Re-thinking this specialty

Specialties Ob/Gyn

Published

I'm new to L&D but not nursing. I was an LPN for 9 years before I got my RN license last year. I started on my unit. (LDRP) in August and I feel like my labor orientation has been riddled with issues. I know this is a hard specialty and it takes years to be comfortable but I feel an immense amount of pressure to know it all and to be proficient. Every time I start to feel good about my performance, an issue happens and it shakes me to the core. I have cried more times on this unit than I have my entire career. Yesterday was my 1st day off orientation and I had my own labor patient. Everything was great until it wasn't. I checked her and she was 8cm, delivery table made but not in the room. Started having some issues, other nurses came to help, we are rolling her from side to side and the OB came in and asked if I had checked her. No, I'm trying to keep this kid's heart rate up. Well, she was complete and +3 with no table in the room, which pissed her off. The wireless monitor I was using was taken off and I grabbed the toco by mistake instead of the EFM and of course that cord was tangled. THEN it was a shoulder and a possible abruption. Crash course in OB emergencies. Well, this OB told my charge nurse to email my manager about what happened and made a huge deal out of it. I get it, the table should have been in the room and I own it. Should I have had the cords for the EFM ready? Yes, and I admit it. My charge nurse and I talked about it and she said I did phenomenal with the labor, it was the delivery that was the issue. Mom and baby are both fine and no harm was done as a result of what I didn't do. Other nurses have had issues with this provider and her reputation is one of being rude. They told me that any other provider would not have made such a big deal about it. But now I am questioning this specialty and my ability to do it. 

Specializes in L&D NICU.

People sometimes respond poorly in intense situations, especially ones like in L&D where there's so much on the line. Sounds like you own the things you could have done better, and hopefully you don't make the same mistakes again. Nursing, and L&D specifically, is a team effort. Next time lean on your resources. Call someone for the table, keep it outside the door when you hit 7-8cms, try to keep your cords right above their respective plugs on the monitor so you can plug and go. All things you learn as you spend time in the L&D world! You got this!

In my opinion, the OB was overly critical of you. This was your first shift off orientation and a new specialty for you! You can expect to need a lot of support from your teammates for the next year. I know next to nothing about "birthin babies " but it sounds like a team sport to me. 

Are you passionate about L&D? Does the enjoyment you get out of helping someone have a good birth experience outweigh the negative stuff that might happen from time to time? I too have been subjected to overly harsh criticism by a doctor, which is what this sounded like in your case, and it sucks! But, you will learn as you go. If the team you work with is healthy, they will help you learn and grow. If not, you might want to look for a better place to work after a while. Meanwhile, keep focusing on the positive. Examine your thoughts, and to quote someone else "Don't believe everything you think!"

Specializes in Mother Baby & pre-hospital EMS.

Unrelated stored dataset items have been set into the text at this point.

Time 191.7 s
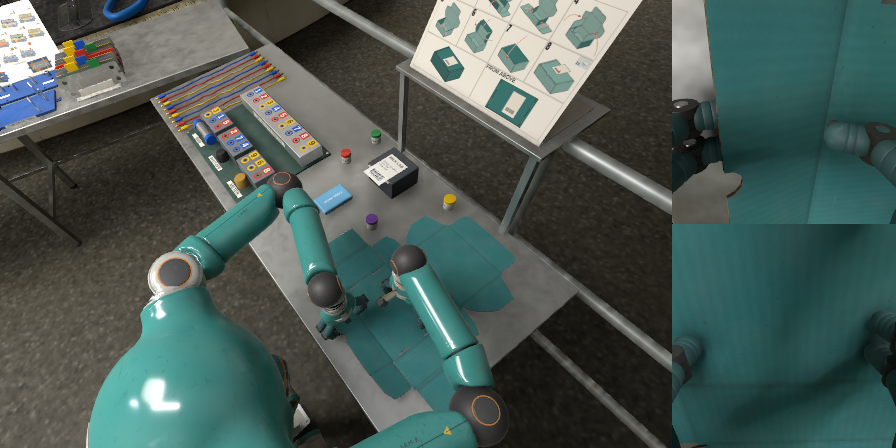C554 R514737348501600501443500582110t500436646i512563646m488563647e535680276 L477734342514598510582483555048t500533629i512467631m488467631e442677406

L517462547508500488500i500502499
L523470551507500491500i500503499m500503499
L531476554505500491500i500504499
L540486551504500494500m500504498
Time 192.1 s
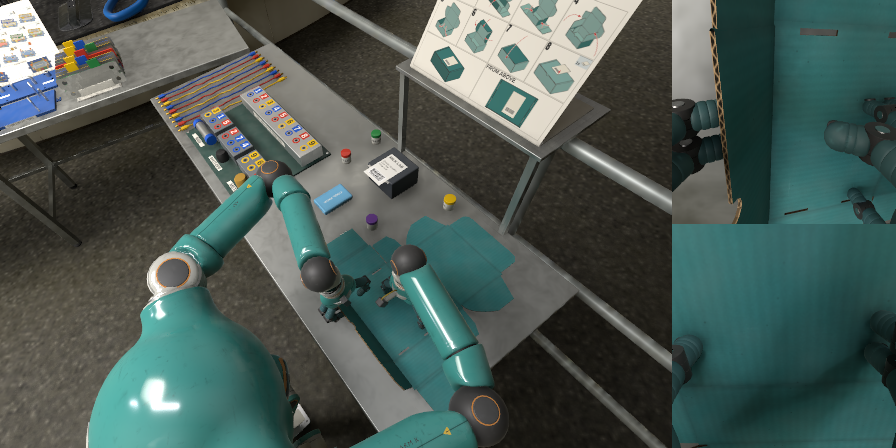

It sounds like you did everything fine, and you know what to do next time. Plus, it was your first shift off orientation! You are not expected to know everything yet. It will come with experience. Plus, if other nurses have had issues with this provider, then you know it is not a reflection on you at all. Do not let this experience turn you off to this specialty.

You did mention you have had a tough orientation. I am not a L&D nurse but a postpartum nurse, and 2+ years in, I am still learning a lot. Everyone learns at their own pace. Hang in there a bit longer before you make any huge decisions. But you know yourself best. Reach out to your nurse educator and charge nurse as well re: your concerns. I wish you the best. ❤️

Thanks everyone. I was told by my immediate supervisor that she and my manager thought it best if I stay on orientation a few more weeks. I spoke to my night preceptor (I was training on days for several months) and she said several things. First, that for the weekend I was on days (to help out) I was supposed to be doing postpartum,  not labor, and    finish out this schedule still on orientation. I have no clue why I was put on labor by myself, leading me to believe I was off orientation 🤷‍♀️. She also told me that from what I told her and what she heard, that nothing I did was entirely unexpected from someone at my level. I do own what I did wrong and when I make a mistake, I take pains for it to not happen again. She asked if the baby was delivered in the bed with the MD not dressed and I said no. She asked if the mom and baby were OK and I said yes. Then she said good, don't worry about what the MD said. All of the nurses there have agreed that none of the other providers would have made this big of a deal over it and it's just her and her dislike of new people. I'm also dealing with a family issues involving my mom who lives out of state and that is weighing on me. 
I go back to work tomorrow night and my supervisor and I are going to talk about it.